I have this problem:
If $X$ is a metric space, and if $A,B\subseteq X$ then the distance between $A$ to $B$ is $\mathtt d(A,B):=\inf \{d_X(x,y)| x\in A,y\in B\}$. Show that $\mathtt d(A,B)>0$ if $A\cap B=\varnothing$, $A$ is compact and $B$ is closed. What happen or if $B$ is open instead of closed? ans if $A$ is only closed instead of compact?
For the first claim, suppose that $\mathtt d(A,B)\not\gt 0\rightarrow\mathtt d(A,B)=0$, so $\inf \{d_X(x,y)| x\in A,y\in B\}=0$, then there's at least one $x\in A$ such that this happens, now we take the $\mathtt d(x,B):=\inf_{z\in B}d_X(x,z)=0$, I already proved that if that last distance is $0$ and the set is closed then $x\in B$, hence $x\in A\lor x\in B$ wich is a contradiction.

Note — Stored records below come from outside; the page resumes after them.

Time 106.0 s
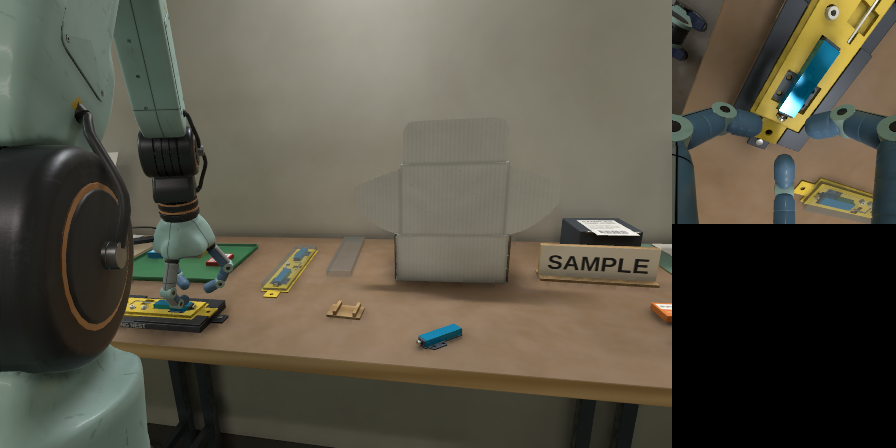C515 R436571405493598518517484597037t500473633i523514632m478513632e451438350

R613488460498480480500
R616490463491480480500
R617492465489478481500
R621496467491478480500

For the second claim, I'm not so sure, I think that in this case the $\inf$ doesn't exists, if we suppose that $\mathtt d(A,B)=\beta>0$ then doing something similar to the above, there's a $y_1\in B$ such that $\mathtt d(y_1,A)=\beta$, on the other hand since $B$ is open then $\exists\; \varepsilon_1>0$ such that $B_X(y_1,\varepsilon_1)\subseteq B$, so there's a $y_2\in B_X(y_1,\varepsilon_1)$ such that for some $0<\varepsilon_2<\varepsilon_1$ then $\mathtt d(y_2,A)+\varepsilon_2=\beta$, then $\mathtt d(y_2,A)<\mathtt d(y_1,A)$, so there is a smaller number than $\beta$. I think I'm taking to much liberty with the $y_2$.
For the third I belive that you just have to give a counterexample, however I'm having trouble finding it. I was thinking maybe something like a line in $\Bbb R^2$ that gets really close to another line, like asymptotically, but I don't know if it'll really work with any metric space.